Huffy: shellcode (1)
When I first saw "shellcode", I felt very tall. In fact, after a long time of contact, you will find that it is actually just a piece of code (or data filling ), it is a targeted code sent to the server to exploit a specific vulnerability. Generally, it can be used to obtain certain permissions. Today, we will jointly learn a new shellcode encoding method, Huffy, that is, the shellcode Based on the Harman encoding. This method uses the features of the Harman tree to compress shellcode, in order to achieve the goal of "short and refined.
Harman tree
This method is called Huffy, and I recently solved a problem related to the user tree, so the first thing I think of is the user tree.
If you do not know what a user is, I will give you a brief description here. The table store is a simple data structure that can be used to compress data. Built by reading the input content and then creating a tree, the highest-frequency characters appear near the top of the tree, and the lowest-frequency characters are near the bottom of the tree.
To compress the data, it traverses the entire tree to generate the encoding bit (the encoding on the left is 0, and the encoding on the right is 1 ). The closer a character is to the top of the tree, the less digits it uses after encoding. This is also called the "prefix", which is a very concise attribute, this attribute means that a bit string without encoding will be used as the prefix of another bit string (in other words, when you read a binary stream, you can immediately know when the character is decoded ).
Example:
With the Harman tree, we can know that it comes from a 9-character text, five of which are the letter "o" and three are the letter "d ", 1 character is the letter "g ".
Therefore, when you use this tree to compress data, you can process the word "dog" as follows:
D = 00 (left) o = 1 (right) g = 01 (left)

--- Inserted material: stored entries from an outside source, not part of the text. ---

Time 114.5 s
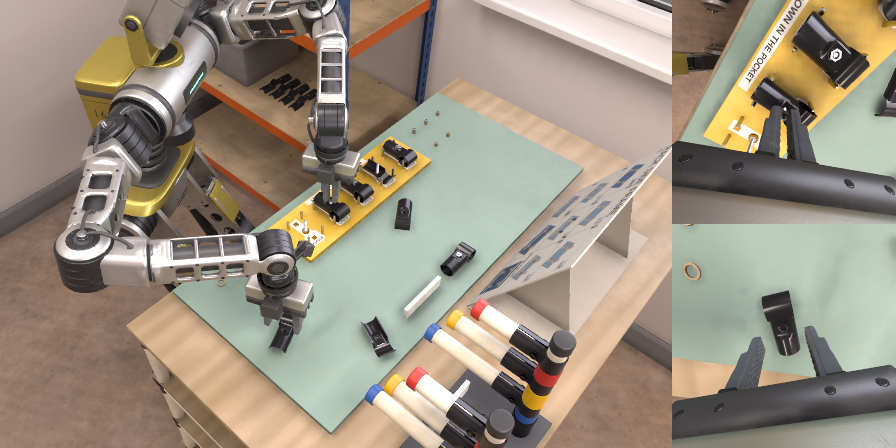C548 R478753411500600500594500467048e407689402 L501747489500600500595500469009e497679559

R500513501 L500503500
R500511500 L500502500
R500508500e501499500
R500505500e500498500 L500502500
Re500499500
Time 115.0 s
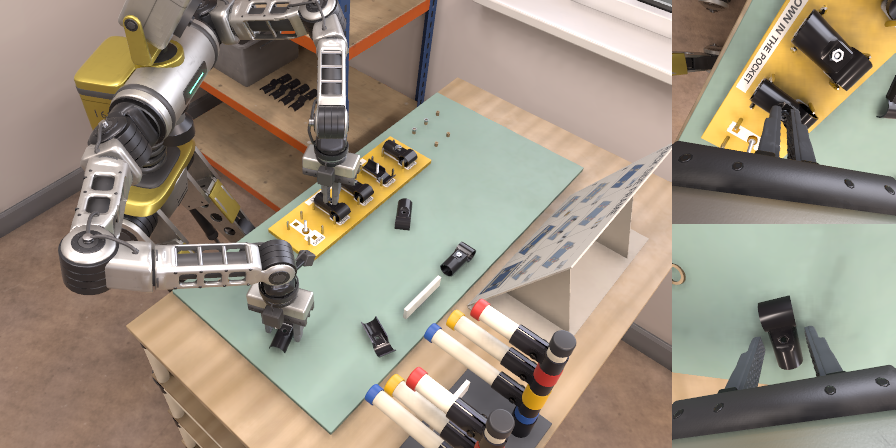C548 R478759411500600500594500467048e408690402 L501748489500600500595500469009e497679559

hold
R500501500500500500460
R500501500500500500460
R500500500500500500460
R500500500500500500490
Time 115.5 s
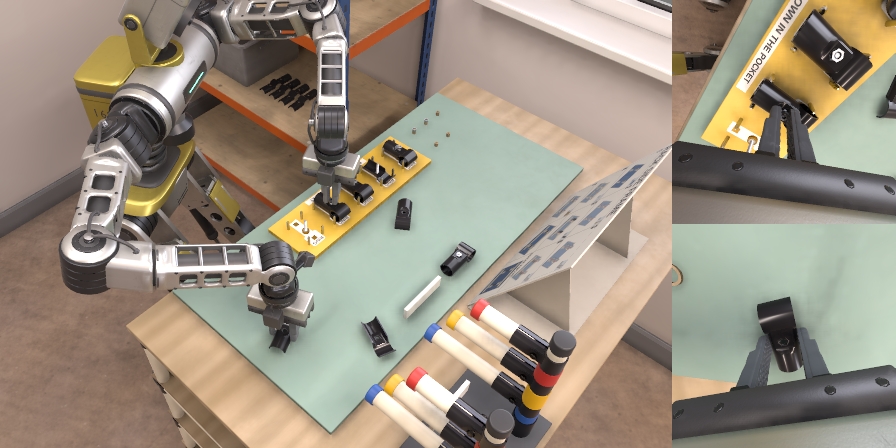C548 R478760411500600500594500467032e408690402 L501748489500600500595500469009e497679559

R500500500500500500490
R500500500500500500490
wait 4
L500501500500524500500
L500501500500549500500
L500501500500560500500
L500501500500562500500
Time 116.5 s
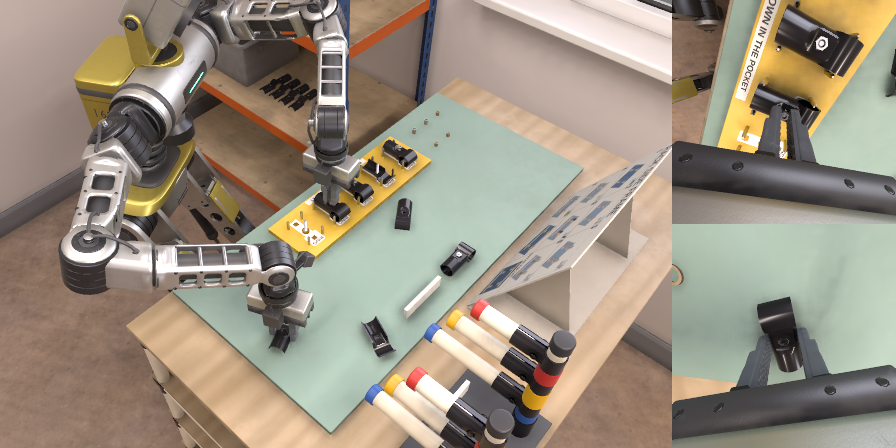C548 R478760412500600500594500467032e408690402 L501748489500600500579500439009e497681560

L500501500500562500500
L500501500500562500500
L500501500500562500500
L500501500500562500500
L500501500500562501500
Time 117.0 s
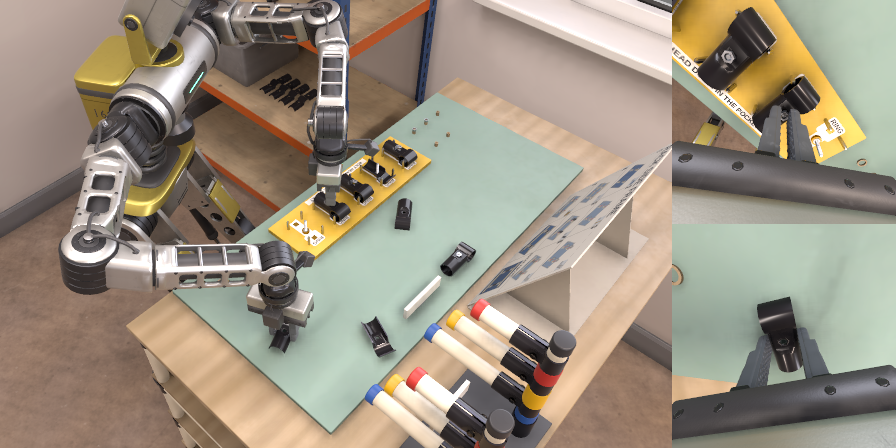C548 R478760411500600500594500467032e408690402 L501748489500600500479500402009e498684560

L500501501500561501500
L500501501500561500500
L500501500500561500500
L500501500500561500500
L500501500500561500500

Therefore, "dog" will be encoded as a bitstream "00101 ".
If you see the string represented by the bitstream "01100", you can decode it according to the above Harman tree: Left and Right (g), right (o), left (d ), therefore, the decoded string contains "god ".

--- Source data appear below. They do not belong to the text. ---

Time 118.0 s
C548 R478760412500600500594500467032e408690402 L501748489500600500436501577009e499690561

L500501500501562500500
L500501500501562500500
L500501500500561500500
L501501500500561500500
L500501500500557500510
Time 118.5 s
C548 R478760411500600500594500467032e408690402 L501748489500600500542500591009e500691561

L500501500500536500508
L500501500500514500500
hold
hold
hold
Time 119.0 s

If the number of all characters in a string is the same, and the number of types of different characters is an integer power of 2 (for example, in "aabbccdd", the number of types of different characters is 4, that is, the square of 2. For example, the expression of the string "aaabbbcccddd" will be in the following form:
The user tree in the search shows that the string "abcd" will be encoded as "00011011 ". This feature is very important.